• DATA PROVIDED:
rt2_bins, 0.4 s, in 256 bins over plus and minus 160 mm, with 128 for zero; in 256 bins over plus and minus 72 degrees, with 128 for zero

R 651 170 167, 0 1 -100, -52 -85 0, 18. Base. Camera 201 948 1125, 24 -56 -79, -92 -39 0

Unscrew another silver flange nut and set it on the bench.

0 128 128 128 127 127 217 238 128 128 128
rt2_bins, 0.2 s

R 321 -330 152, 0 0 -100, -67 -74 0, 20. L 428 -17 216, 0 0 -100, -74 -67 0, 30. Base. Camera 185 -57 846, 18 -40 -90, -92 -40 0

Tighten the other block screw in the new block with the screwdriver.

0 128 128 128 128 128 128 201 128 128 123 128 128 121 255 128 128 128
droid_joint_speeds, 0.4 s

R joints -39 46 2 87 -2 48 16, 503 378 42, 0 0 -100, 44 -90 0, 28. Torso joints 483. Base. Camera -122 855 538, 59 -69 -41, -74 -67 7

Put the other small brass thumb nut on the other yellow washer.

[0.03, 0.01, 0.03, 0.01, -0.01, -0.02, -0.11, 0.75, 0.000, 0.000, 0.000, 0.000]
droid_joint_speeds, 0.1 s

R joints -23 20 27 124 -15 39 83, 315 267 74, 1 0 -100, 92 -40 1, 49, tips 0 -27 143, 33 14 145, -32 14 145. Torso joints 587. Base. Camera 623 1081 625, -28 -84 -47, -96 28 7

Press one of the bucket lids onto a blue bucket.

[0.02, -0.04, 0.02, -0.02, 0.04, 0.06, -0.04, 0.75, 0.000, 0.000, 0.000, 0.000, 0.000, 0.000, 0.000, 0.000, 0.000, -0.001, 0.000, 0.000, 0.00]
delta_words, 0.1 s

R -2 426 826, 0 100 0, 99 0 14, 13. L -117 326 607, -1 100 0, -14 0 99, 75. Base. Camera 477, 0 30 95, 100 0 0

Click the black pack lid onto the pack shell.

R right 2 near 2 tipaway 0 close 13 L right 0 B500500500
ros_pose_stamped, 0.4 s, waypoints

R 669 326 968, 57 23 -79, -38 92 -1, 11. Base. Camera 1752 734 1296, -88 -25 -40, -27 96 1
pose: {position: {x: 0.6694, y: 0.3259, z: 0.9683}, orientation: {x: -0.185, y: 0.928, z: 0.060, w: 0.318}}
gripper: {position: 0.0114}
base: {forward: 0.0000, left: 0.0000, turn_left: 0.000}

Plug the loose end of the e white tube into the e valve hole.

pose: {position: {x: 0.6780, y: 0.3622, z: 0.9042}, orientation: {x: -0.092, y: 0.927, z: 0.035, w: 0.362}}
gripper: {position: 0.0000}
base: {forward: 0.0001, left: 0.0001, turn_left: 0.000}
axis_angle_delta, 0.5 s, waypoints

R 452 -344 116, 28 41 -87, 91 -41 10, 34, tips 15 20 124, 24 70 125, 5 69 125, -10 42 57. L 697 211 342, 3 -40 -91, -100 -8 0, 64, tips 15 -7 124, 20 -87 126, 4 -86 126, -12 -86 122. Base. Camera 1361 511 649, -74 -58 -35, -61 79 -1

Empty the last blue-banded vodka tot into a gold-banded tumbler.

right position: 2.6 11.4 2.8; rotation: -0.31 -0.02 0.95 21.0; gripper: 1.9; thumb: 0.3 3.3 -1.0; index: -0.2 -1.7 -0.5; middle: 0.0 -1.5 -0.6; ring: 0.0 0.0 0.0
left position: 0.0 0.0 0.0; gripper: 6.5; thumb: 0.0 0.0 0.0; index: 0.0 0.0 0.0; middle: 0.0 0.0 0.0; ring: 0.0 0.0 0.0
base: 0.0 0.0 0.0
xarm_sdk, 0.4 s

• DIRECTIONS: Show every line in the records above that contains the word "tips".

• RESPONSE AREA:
R joints -23 20 27 124 -15 39 83, 315 267 74, 1 0 -100, 92 -40 1, 49, tips 0 -27 143, 33 14 145, -32 14 145. Torso joints 587. Base. Camera 623 1081 625, -28 -84 -47, -96 28 7
R 452 -344 116, 28 41 -87, 91 -41 10, 34, tips 15 20 124, 24 70 125, 5 69 125, -10 42 57. L 697 211 342, 3 -40 -91, -100 -8 0, 64, tips 15 -7 124, 20 -87 126, 4 -86 126, -12 -86 122. Base. Camera 1361 511 649, -74 -58 -35, -61 79 -1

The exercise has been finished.